Le père Probus s’assit, tambourina des dix doigts sur la table, puis, se levant:

–Allons! allons! cria-t-il gaiement, à table!

Au dessert, revenant à son idée fixe:

–Dis donc, fillette, fit-il négligemment, c’est drôle tout de même la frayeur que tu as eue tantôt comme ça pour rien. raconte-moi un peu toute ta journée. dans ses menus détails.

–Je veux bien, répondit gaiement Gabrielle.

Et, depuis son départ de sept heures du matin, elle raconta naïvement les riens qui avaient composé sa journée.
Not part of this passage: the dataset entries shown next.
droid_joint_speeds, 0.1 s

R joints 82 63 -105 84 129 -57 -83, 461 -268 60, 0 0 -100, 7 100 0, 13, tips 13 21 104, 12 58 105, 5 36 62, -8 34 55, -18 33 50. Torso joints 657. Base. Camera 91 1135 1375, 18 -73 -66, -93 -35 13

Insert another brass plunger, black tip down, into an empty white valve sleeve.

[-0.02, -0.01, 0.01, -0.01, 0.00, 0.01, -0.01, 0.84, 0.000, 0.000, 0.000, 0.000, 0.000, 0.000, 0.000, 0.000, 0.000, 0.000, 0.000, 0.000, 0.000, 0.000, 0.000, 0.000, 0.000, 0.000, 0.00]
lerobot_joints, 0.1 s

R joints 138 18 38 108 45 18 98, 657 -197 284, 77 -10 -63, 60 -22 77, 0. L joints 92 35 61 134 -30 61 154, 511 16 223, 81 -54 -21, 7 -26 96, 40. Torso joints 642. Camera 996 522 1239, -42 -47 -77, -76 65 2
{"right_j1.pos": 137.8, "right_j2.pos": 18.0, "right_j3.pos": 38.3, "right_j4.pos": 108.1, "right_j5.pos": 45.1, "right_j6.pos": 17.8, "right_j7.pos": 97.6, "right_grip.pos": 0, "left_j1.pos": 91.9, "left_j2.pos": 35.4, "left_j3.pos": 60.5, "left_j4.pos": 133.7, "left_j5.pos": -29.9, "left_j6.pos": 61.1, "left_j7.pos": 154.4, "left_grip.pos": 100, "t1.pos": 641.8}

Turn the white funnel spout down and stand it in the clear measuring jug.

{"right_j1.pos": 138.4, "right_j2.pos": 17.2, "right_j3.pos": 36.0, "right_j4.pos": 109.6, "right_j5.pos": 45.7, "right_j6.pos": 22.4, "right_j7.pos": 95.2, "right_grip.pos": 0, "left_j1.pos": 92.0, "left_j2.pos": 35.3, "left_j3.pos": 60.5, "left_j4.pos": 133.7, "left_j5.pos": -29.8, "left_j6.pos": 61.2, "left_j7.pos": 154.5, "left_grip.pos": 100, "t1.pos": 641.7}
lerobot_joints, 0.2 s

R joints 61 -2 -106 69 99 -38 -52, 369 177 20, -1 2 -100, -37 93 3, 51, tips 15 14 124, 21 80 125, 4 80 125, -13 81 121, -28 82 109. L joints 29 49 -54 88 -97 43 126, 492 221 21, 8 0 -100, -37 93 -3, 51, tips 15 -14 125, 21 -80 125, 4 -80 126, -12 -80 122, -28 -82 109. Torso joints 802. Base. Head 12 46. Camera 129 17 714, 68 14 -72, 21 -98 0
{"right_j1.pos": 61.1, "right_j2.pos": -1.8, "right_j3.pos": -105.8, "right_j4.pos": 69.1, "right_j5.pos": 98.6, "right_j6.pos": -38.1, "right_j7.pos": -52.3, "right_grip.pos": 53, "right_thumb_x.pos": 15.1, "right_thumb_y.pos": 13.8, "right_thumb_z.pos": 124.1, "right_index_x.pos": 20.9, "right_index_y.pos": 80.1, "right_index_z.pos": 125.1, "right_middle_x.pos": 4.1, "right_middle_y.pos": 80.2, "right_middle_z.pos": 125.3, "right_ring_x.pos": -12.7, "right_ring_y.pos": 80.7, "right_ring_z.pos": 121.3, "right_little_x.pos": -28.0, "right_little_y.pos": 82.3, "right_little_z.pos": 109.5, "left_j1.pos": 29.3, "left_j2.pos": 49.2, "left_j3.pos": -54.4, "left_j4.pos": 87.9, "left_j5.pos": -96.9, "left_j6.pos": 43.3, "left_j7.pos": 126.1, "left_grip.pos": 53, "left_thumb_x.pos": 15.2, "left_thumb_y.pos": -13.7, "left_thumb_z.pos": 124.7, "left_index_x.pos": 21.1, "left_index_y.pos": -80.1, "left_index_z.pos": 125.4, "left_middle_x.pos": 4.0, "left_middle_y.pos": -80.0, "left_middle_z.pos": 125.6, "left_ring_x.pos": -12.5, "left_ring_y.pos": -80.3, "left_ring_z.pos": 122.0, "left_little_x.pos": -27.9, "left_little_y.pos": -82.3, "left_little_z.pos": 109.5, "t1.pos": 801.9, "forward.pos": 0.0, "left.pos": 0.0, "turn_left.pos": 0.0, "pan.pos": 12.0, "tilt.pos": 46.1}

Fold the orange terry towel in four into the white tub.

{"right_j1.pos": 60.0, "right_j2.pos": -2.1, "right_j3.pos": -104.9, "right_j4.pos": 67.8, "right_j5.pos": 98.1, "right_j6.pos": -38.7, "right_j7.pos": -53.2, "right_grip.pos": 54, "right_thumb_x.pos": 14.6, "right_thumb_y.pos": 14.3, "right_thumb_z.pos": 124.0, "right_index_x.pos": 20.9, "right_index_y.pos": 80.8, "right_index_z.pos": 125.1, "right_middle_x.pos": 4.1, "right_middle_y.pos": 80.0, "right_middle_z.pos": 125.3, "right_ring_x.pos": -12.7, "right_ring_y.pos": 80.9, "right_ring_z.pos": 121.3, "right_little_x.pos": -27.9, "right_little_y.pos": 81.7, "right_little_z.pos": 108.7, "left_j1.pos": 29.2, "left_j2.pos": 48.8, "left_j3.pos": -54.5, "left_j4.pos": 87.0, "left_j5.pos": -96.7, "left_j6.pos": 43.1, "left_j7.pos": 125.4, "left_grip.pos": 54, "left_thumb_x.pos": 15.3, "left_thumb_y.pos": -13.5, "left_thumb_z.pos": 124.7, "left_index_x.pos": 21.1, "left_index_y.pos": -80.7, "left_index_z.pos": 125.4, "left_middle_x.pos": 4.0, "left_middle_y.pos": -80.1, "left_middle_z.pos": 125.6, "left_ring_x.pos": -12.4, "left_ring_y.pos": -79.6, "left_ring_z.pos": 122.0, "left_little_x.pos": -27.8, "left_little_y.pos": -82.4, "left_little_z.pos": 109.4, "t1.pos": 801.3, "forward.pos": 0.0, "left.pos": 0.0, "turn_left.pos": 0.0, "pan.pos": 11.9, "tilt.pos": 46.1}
–Vers trois heures, finit-elle, Mlle de Morlac qui travaillait auprès de moi, se leva pour aller causer avec son père. Je restai seule. J’avais les doigts engourdis; je me donnai deux ou trois minutes de repos et je relevai un des stores de la fenêtre devant laquelle je travaillais. Comme je respirais les parfums qui me venaient de partout, comme j’admirais la campagne au loin resplendissante, comme je respirais l’air pur avec délices, je laissai tout à coup et vite retomber le store et me remis à travailler. Au-dessous de moi, sur la route, à l’angle d’un petit cabaret qui fait face au château, je venais d’apercevoir un jeune homme qui me regardait un peu trop fixement.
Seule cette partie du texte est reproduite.